步辰云却蓦然拉住了白华曦的手,道:“华曦……我错了,我不能没有你。”
白华曦停下来了,死亡的威胁告诉了她一个不争的事实。她莞尔一笑,却依旧没有了当年的心动,道:“步辰云,你我一笔勾销。日后江湖见面,不过是陌生人罢了。”白华曦说完,毫不犹豫的走了。
看着白华曦远去的身影,步辰云瘫坐在地上哭的像个孩子。那么的无助。
“主子,你明明能够追上白小姐的!甚至以你的武力完全可以人她留在你身边的。”暗卫总算是知道这个时候不能叫白华曦嫂子了,有些别扭的换了一个称呼。
“是可以。只是她的人在我身边,心却永远不会在我身上了。你不懂……”说着,步辰云站了起来,只是在这里坐了一个晚上,步辰云早就腿麻了,站起来明显不容易。一瘸一拐的走回了自己的房间。
“或许我们从一开始就错了。或许……从一开始她就知道我接近她是有目的的,只是她爱我,所以她纵容我。只是……我一次又一次的伤害她,终究是把她的爱意消耗完了。我真是一个傻瓜……若是我神不知鬼不觉的杀了暗阁阁主,谁又能知道呢?华曦也不知道是谁,一切会多美好啊!”步辰云坐在床上,喃喃道。
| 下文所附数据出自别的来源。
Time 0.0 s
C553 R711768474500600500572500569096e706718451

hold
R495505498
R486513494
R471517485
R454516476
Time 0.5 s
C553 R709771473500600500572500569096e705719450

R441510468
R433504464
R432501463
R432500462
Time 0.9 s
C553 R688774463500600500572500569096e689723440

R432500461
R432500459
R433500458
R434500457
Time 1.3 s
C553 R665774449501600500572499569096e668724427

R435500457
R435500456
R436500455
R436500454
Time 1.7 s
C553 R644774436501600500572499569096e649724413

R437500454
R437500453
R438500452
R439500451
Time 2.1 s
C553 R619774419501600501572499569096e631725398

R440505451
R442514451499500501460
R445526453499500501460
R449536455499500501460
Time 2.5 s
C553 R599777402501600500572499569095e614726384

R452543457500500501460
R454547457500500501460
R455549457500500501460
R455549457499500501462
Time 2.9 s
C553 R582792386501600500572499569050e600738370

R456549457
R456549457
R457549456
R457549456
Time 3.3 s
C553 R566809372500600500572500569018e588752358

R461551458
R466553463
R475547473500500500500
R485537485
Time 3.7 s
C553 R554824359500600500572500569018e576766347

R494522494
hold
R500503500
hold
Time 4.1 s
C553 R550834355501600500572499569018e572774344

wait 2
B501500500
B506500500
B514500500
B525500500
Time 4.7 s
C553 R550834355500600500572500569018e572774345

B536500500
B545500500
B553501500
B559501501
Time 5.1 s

屋子里面静悄悄的,白华曦已经走了,暗卫不敢安慰步辰云,屋子里面除了步辰云偶尔的开口,便没有声音了。
不管步辰云多悲伤,白华曦已经从悲伤中调整过来了。她要去暗阁,自然是去找了的。暗阁的总部在哪里江湖儿女都知道,白华曦作为白父的女儿虽然没有怎么接触过武林中的事情,但是一些重大的组织白华曦还是知道的。毕竟这是基本常识。
白华曦找了车夫去了暗阁所在的城。
要是她说了她去暗阁,没有人会愿意载她的。毕竟……暗阁可不是你想去就去,想来就来的这么一个地方。
而且暗阁不仅仅卖情报,而且卖人命。只要你有钱,你就可以去罩暗阁杀人。
当然,如果被那个要被杀了的那个人知道了,可以用双倍的价钱买自己的命。
不过……想要提前知道,只有你作战的之后侥幸赢了,或者勉勉强强过了几招并且识趣的那种人。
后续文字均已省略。